You stay with me for the scary part.”

But Orville couldn't. Bambi's mom was still alive when Miranda came down. Cray demanded that he watch with him since he was too afraid to see the hunters kill his mom. Orville felt a pull to Miranda, needing to attend to unfinished business. Miranda, too, needed to talk. Cray sulked and turned back to the TV. Miranda suggested they go out for a walk by the river.

The late February afternoon was cold, the sun mostly down. The dark trees and bushes and railroad trestle over the creek stood out as sharply against the shiny white fields as a photo negative. Both Miranda and Orville were exhausted, their perceptions awry and jagged. He offered her his arm. She took it. Through their puffy winter coats, touch was muffled.

They inched along the icy snow-packed road toward the turnabout where the road and the creek and the tracks in front of the river all met. The snow was deep. Only a few black flecks of cinder, disturbed by the snowplow, freckled the white. The wind was from the west now, from the mountains. The creek was iced over and silent, the river iced mostly over and silent. No boats were in sight, and no birds. But for the wind circling their chilled ears, there was no sound.

Orville kept silent to give Miranda a chance to talk. She said nothing. He tried to clear the air about Lily's visit, telling Miranda pretty much what had happened.

“But she
is
in fact gone?” Miranda asked coolly.

“Yes.”

“Not about to return?”

“No. She's in love with herself and her analyst—in that order.” He considered. “And a German, too. She views the German as progress.”

“How old is this woman anyway?”

“Chronologically, thirty-eight. Psychoanalytically, I think three or four.”

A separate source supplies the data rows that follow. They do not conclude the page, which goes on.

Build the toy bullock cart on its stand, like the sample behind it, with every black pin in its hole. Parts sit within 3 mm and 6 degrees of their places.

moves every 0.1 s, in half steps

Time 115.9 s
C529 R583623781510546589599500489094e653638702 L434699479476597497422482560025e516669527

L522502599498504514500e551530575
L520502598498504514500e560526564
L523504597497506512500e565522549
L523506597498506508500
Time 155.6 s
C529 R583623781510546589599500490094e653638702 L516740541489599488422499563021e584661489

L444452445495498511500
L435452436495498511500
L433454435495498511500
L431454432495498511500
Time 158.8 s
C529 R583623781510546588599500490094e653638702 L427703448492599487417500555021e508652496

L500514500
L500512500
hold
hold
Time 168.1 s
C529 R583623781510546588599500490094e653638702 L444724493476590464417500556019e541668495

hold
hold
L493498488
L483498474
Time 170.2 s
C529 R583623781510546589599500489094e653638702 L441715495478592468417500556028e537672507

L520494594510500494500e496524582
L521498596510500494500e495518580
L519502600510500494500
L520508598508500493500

“And you have no plans to get back together with her?”

“No way! What is this? It wasn't my fault she showed up.”

“It was your fault not to see me for two days—”

“All I saw for two days was bits and pieces of Columbians.” He took a deep breath. “Okay, okay. Okay. Look, she threw me. And ever since, I've been in a funk, a total funk. I'm a creep. I said I was sorry and I am. Can't you just let go of it?”